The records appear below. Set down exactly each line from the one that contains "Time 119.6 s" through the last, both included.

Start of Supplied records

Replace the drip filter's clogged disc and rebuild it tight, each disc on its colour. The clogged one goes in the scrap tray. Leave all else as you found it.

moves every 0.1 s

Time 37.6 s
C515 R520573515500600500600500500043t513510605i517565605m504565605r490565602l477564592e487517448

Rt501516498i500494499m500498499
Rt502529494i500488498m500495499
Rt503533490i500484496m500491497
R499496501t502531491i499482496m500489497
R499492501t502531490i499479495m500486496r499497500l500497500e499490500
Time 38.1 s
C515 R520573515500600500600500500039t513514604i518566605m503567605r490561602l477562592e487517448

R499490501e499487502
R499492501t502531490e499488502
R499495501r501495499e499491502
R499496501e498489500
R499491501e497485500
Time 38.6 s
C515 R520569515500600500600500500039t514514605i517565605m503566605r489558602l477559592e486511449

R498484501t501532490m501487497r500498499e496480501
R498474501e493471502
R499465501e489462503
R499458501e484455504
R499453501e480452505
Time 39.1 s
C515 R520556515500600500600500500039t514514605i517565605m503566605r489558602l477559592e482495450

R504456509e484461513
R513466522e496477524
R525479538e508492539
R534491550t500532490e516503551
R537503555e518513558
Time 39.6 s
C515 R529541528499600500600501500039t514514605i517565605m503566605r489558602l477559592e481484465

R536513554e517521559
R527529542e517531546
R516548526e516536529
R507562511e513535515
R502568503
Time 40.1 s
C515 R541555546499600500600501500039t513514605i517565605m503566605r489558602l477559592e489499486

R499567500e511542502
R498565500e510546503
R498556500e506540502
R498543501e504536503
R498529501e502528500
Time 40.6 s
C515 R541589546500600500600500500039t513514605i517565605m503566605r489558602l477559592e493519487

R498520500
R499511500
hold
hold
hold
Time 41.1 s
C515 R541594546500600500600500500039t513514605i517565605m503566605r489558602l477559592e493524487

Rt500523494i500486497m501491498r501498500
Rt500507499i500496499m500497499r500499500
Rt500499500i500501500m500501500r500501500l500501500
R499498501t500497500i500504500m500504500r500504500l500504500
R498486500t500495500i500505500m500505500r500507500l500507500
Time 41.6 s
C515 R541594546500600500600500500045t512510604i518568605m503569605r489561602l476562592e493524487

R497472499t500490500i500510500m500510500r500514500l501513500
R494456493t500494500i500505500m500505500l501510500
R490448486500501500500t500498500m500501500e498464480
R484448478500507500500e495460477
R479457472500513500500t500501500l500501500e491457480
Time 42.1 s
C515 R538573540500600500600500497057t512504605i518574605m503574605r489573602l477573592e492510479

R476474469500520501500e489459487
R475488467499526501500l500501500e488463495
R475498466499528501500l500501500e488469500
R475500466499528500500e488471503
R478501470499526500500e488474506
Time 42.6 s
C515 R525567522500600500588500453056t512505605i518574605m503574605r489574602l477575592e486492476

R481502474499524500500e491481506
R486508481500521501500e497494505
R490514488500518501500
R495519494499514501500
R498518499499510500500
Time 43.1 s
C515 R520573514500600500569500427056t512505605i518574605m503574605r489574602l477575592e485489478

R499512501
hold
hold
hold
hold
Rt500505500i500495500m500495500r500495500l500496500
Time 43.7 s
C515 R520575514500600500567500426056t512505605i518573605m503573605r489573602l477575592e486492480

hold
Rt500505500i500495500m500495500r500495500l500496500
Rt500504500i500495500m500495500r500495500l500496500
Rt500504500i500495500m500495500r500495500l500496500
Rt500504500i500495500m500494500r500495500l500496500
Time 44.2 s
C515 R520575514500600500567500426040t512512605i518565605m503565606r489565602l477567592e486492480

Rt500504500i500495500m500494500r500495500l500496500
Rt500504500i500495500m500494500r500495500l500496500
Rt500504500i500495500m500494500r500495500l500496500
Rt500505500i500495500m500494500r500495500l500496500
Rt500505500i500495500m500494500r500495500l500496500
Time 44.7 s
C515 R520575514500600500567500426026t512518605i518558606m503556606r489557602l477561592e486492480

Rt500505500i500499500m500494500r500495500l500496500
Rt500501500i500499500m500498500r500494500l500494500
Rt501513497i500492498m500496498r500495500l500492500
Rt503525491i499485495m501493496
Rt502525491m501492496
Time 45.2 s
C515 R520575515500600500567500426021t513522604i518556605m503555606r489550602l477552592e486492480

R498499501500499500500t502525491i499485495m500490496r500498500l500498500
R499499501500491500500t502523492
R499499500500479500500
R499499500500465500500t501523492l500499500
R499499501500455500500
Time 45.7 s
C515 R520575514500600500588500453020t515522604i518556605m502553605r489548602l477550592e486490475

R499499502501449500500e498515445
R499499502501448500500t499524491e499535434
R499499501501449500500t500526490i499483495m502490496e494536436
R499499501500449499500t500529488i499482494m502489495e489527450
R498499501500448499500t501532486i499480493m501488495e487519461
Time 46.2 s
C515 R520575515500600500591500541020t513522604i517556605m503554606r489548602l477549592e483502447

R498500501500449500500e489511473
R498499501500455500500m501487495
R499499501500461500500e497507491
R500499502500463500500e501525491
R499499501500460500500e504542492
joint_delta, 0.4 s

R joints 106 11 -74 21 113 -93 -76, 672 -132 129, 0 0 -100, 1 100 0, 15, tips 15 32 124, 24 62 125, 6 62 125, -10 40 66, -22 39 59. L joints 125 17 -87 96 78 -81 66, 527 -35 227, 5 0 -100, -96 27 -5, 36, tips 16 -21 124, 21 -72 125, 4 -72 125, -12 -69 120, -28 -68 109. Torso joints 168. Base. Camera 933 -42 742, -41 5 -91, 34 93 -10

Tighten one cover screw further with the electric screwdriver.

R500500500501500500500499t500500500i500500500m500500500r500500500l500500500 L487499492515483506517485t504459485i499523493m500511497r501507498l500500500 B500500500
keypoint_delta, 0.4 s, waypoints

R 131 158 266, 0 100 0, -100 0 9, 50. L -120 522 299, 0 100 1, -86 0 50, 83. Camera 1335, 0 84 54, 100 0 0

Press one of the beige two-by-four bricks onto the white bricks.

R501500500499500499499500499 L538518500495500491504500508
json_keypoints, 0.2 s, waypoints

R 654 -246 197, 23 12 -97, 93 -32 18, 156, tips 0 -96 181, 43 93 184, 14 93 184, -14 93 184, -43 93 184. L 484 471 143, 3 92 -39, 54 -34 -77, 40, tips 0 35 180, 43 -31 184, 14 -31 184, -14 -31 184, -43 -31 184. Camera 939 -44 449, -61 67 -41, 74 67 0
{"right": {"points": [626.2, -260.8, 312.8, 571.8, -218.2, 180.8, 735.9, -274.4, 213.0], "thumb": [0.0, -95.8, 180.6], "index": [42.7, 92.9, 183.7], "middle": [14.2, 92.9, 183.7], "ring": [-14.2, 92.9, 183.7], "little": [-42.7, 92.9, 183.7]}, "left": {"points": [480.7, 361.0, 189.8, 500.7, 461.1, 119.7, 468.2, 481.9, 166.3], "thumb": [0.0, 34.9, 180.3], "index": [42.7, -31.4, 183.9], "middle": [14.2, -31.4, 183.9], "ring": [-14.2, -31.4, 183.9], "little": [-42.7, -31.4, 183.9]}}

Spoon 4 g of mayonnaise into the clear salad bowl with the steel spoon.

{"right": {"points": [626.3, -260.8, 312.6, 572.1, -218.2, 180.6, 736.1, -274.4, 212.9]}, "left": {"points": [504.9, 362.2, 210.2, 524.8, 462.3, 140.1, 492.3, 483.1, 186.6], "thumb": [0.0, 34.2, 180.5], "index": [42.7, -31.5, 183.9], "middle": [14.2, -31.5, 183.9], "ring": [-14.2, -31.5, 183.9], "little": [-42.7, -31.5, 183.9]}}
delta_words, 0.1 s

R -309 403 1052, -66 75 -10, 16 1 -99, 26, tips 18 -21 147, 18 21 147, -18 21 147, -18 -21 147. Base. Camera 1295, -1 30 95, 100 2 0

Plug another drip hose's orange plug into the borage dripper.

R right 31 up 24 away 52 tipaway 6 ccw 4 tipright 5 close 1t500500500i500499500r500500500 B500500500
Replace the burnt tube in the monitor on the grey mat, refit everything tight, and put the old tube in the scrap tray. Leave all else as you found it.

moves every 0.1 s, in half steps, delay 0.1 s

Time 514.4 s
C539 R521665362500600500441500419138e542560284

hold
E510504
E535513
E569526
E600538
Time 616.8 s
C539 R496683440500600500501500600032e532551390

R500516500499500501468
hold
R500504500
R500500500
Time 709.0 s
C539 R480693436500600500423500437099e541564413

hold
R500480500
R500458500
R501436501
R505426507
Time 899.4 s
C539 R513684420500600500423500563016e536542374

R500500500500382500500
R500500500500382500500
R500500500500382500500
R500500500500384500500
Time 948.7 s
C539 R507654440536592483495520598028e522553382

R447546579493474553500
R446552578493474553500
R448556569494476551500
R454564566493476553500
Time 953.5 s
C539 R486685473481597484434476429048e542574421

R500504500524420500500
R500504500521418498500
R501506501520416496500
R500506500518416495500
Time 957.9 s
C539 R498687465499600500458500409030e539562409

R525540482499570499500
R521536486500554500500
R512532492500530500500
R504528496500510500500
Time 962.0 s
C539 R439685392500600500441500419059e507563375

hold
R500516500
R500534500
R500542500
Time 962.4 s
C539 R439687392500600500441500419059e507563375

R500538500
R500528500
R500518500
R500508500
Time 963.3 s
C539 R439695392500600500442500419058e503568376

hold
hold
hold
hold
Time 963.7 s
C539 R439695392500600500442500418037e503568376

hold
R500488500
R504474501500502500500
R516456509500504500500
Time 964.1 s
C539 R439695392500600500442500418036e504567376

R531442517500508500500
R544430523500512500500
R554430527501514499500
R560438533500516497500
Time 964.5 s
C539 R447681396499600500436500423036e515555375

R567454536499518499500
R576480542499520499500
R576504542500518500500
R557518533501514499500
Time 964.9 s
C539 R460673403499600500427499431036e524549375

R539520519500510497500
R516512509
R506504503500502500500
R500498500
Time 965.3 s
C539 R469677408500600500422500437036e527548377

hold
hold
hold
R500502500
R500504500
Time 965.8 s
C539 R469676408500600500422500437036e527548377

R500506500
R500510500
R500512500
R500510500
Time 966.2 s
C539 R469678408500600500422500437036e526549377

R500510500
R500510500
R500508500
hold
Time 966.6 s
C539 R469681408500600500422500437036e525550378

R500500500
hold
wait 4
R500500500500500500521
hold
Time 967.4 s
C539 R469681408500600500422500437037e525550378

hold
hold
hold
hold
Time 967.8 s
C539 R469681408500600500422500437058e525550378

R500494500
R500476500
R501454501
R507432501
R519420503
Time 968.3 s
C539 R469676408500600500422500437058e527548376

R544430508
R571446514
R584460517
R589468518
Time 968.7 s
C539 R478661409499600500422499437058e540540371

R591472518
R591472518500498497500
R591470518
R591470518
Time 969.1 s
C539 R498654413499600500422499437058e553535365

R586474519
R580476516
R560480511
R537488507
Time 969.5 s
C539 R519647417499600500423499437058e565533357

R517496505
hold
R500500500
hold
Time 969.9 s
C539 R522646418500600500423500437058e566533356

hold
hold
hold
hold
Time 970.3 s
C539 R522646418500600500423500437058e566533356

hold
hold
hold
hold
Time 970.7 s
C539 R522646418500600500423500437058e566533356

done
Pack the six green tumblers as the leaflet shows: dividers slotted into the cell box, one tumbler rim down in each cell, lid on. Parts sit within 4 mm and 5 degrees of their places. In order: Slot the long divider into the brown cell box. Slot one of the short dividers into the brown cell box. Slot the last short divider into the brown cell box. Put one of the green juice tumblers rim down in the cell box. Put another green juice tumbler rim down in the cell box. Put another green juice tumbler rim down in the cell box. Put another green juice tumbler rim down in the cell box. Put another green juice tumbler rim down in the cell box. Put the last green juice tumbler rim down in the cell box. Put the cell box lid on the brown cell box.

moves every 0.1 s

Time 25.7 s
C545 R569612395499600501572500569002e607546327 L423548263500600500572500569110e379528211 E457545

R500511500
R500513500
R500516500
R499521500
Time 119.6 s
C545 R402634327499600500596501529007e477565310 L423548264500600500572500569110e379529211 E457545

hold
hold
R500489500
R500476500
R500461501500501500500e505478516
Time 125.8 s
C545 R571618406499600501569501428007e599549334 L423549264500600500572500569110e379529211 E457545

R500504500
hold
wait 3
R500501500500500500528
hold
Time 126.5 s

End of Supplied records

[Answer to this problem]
Time 119.6 s
C545 R402634327499600500596501529007e477565310 L423548264500600500572500569110e379529211 E457545

hold
hold
R500489500
R500476500
R500461501500501500500e505478516
Time 125.8 s
C545 R571618406499600501569501428007e599549334 L423549264500600500572500569110e379529211 E457545

R500504500
hold
wait 3
R500501500500500500528
hold
Time 126.5 s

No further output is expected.